E la risposta è: l’educazione culturale. Sensibilizzarti a tornare di nuovo a pensare al fine e non al mezzo. Qual è l’obiettivo? Fare business. A cosa serve il marketing? Ad aiutarti a fare business. Perché si chiama “social media marketing”? Perché è – senza dubbio – marketing.
Semplice, se vuoi.

Ecco perché qui ti viene proposto uno strumento concreto, pratico e pronto all’uso.

Queste 5 linee guida non ti impediranno di contattare un cattivo consulente, ma ti aiuteranno a riconoscerlo all’istante e a disinnescarlo in futuro.

1 – Parla prima di ascoltare

Entra in azienda e comincia a decantare le potenzialità del web? L’engagement e lo storytelling?
Caccialo.
Il bravo consulente parte dalle domande: sul tuo business, sui tuoi concorrenti, (…).
Anche – anzi soprattutto – se gli avevi chiesto “solo una fanpage”.

2 – Parla di strumenti e non di obiettivi
Appena entrato ha già la ricetta pronta? Ti spiega che devi usare i social perché sennò non fai brand e nessuno ti legge?
Caccialo.
Il bravo consulente cerca di capire le vere esigenze di business.
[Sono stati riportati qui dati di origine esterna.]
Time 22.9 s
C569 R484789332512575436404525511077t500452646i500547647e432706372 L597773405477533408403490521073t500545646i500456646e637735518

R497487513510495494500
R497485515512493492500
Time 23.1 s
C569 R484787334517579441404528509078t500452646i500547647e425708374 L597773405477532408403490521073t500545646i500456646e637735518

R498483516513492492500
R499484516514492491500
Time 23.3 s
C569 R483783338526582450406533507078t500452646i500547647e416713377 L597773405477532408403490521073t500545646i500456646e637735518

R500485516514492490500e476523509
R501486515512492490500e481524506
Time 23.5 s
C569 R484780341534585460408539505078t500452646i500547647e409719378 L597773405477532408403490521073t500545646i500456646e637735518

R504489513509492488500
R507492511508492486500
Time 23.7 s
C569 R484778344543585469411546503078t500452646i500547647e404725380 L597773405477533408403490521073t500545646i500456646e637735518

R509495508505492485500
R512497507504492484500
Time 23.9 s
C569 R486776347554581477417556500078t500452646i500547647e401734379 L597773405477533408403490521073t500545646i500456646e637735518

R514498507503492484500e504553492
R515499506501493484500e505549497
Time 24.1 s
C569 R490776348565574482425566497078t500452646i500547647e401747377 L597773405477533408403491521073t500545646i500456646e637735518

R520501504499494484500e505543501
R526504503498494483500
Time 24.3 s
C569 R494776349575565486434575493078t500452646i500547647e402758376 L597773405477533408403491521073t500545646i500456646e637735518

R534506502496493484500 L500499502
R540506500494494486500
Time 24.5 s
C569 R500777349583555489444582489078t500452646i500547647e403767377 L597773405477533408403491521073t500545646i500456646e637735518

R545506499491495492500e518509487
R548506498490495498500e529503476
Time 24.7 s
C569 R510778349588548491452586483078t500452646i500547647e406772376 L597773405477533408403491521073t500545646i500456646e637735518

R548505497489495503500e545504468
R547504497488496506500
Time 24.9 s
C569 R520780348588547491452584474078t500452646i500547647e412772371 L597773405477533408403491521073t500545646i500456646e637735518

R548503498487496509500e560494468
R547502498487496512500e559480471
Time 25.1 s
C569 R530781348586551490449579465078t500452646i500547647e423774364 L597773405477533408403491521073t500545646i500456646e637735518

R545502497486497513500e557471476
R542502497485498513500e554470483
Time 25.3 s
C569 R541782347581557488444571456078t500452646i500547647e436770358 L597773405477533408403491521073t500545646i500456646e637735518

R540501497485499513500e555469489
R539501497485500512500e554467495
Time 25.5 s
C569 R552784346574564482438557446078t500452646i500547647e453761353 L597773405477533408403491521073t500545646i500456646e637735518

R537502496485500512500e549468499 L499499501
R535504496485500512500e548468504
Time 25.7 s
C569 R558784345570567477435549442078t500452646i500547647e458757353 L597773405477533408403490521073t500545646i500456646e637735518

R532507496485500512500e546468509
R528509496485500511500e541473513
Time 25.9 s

Studia i problemi e definisce assieme a te nuovi obiettivi.

3 – Analizza le attività e non le risorse

Stila il decalogo del buon consulente? “Prima rifai il sito, poi fai una campagna di advertising, poi organizzi un webinar, poi lettera e testamento”?

Caccialo.
Il bravo consulente, all’inizio di qualsiasi chiacchierata sulle attività da pianificare, è capace di smontare perfino la tua idea di “aprire una fanpage”. Ti chiede, nell’ordine: 1) c’è un budget per raggiungere gli obiettivi? 2) qual è il tempo-uomo aziendale a disposizione? 3) quali sono le competenze interne fra i tuoi dipendenti?
Quanti errori strategici si fanno, ben prima di iniziare a lavorare, perché non si imposta un piano sulla base delle reali risorse a disposizione.

4 – Non analizza i tuoi target

Ti propina le classiche profilazioni: genere, età e luogo? Non ti fa nessuna domanda sui tuoi target?
Caccialo.
Il bravo consulente cerca di capire insieme a te – e in futuro ai tuoi commerciali – quali sono i comportamenti, atteggiamenti, abitudini di acquisto. La profilazione digitale è strutturata diversamente da quella cui tu sei abituato. Come è fatta? Chiedilo a un bravo consulente.

5 – Le sue promesse son fatte solo di parole e non di numeri

Quanto ti parla di risultati attesi non usa mai nemmeno un numero? Alla domanda: “Mi racconti una sua consulenza di cui è soddisfatto?” (fagliela!) non ti propone nemmeno un risultato tangibile?
Caccialo.
Il bravo consulente, dopo aver definito tutti gli aspetti, propone e condivide indicatori di performance misurabili: serviranno a te per capire se il marketing avrà successo e a lui per modificare continuamente le strategie nel caso di cali di prestazione.

Chiariamoci. Non è facile mettere in pratica queste indicazioni: ti costa tempo, impegno, anche denaro. È umana la tua resistenza ad aprire le viscere del tuo business, la tua paura di fallire, la tua brama del successo immediato.
E infine, diciamolo, conta anche il fatto che speravi di aver trovato magicamente la tua soluzione e ora devi rimettere tutto in gioco.

Ma almeno ora non hai più motivi di lamentarti degli altri: da ora sarà solo responsabilità tua.

E – se lo vedi bene – è un gran bel vantaggio.